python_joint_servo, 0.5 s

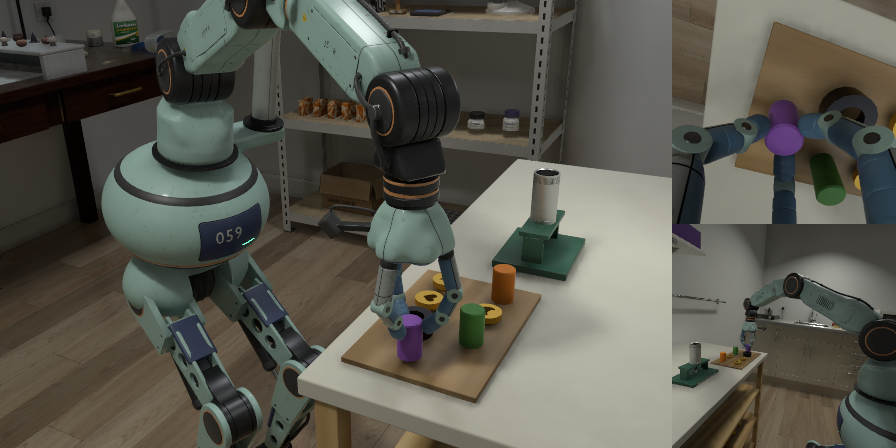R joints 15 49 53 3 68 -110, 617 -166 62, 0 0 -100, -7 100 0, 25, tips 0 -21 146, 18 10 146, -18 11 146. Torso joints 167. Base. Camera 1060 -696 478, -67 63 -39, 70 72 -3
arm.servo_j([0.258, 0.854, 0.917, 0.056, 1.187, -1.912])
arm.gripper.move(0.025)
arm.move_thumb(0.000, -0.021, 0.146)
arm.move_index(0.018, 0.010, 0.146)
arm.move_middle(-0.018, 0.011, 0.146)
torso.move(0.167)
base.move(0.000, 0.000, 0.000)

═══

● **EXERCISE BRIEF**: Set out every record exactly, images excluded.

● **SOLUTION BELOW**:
python_joint_servo, 0.5 s

R joints 15 49 53 3 68 -110, 617 -166 62, 0 0 -100, -7 100 0, 25, tips 0 -21 146, 18 10 146, -18 11 146. Torso joints 167. Base. Camera 1060 -696 478, -67 63 -39, 70 72 -3
arm.servo_j([0.258, 0.854, 0.917, 0.056, 1.187, -1.912])
arm.gripper.move(0.025)
arm.move_thumb(0.000, -0.021, 0.146)
arm.move_index(0.018, 0.010, 0.146)
arm.move_middle(-0.018, 0.011, 0.146)
torso.move(0.167)
base.move(0.000, 0.000, 0.000)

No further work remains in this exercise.